If this is indeed a musical sequence, it is directly reminiscent of the notation found in the Robert ap Huw manuscript, giving the 24 measures of string music used by medieval Welsh harp and crwth players.  Those 24 measures are combinations of alternating sonorities, which contrast moments of tension (O) with moments of resolution (I).  

They serve as foundations for composing music.  They are not tunes in themselves; rather, they provide combinations of varying lengths, which were employed by Welsh harp and crwth students to compose different generes of cerdd dant, or string music, in the late middle ages.  They do not give any specifics, other than indicating points of harmonic change.  Nothing tells us which pitches are to be used, which metre to use, how quickly or how loudly to play the music. 

Crwth player Robert Evans has written an article on binary notation on his Bragod website.  Historical piper Barnaby Brown has articles on binary measures as a shared tradtion between string and pipe music on his Triplepipe website and also on his blog Demystifying Pibroch

Barnaby and I, along with John Donaldson, were involved in a media presentation at Stirling Castle on Wednesday 26th August, which was sponsored by Historic Scotland.  Reporters from radio, television, magazines and newspapers were present, whose articles and broadcasts first appeared from Thursday the 27th August.  During the presentation, Barnaby, John and I each talked about our contributions towards understanding the sequence and its significance. 

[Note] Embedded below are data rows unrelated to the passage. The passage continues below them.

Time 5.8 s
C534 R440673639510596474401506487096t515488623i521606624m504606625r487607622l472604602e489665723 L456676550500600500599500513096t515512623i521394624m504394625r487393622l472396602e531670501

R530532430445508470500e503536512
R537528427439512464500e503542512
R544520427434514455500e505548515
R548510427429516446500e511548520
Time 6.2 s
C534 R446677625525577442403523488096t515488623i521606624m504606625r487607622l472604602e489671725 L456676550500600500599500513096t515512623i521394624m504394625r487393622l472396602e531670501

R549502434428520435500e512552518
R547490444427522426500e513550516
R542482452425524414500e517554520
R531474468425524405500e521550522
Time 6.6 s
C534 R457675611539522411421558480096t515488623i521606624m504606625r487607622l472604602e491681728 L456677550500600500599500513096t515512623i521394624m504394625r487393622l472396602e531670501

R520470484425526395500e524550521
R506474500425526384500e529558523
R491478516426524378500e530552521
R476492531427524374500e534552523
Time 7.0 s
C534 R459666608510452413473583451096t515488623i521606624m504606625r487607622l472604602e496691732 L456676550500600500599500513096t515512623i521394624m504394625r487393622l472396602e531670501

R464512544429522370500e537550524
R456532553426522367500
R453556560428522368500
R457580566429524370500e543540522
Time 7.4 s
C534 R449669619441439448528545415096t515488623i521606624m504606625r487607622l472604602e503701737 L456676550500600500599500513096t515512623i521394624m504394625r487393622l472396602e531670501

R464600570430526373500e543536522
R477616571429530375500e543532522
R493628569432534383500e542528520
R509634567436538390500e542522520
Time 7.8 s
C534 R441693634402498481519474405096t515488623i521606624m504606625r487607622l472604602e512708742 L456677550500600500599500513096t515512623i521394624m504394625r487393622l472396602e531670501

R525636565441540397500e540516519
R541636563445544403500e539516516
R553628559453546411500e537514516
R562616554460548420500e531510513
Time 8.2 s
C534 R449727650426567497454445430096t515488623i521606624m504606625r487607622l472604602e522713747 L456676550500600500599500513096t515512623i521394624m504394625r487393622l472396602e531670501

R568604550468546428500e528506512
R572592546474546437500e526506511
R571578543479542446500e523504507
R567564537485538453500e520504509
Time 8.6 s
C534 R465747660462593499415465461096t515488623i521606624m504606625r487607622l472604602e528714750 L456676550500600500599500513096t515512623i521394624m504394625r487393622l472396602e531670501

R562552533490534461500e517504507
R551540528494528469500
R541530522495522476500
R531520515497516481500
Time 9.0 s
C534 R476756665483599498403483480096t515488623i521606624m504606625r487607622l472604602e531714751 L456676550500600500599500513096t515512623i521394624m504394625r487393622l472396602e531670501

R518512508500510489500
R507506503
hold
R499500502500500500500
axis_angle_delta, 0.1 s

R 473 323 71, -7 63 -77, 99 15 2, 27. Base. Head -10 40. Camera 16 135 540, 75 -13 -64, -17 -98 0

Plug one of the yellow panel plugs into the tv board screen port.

Barnaby and I presented a realisation of the sequence -- only one such interpretation amongst an infinite number of possibilities -- for voice and clarsach and also for clarsach solo.  Barnaby sings vocables, used in the manner of teaching pipe music, known as canntaireachd.  

Click to download a transcription of the sequence.

To create a performable piece of music, we needed to make decisions, and we chose to use a G mixolydian scale, with the resolution (I) being G and the tension (O) being F.  We chose to interpret the II as a decorated I.  Of course there are many possibilities for what this II may mean, including being an extended I, a sub-dominant harmony, or a phrase separator.  Click to hear a composition based on the shifting tonalities.  

Historic Scotland issued an initial press release.  The BBC News gives the best coverage, and also includes an audio clip of the voice and clarsach version.   A video produced for the US daytime TV programme Good Morning America for some reason likened it to the blockbuster novel and film “The Da Vinci Code”.  Newpapers and magazines which carried articles include the Times, Scotsman, Telegraph, Daily Mail (depressingly titling it "Da Tinkey Code"), and BBC Music Magazine.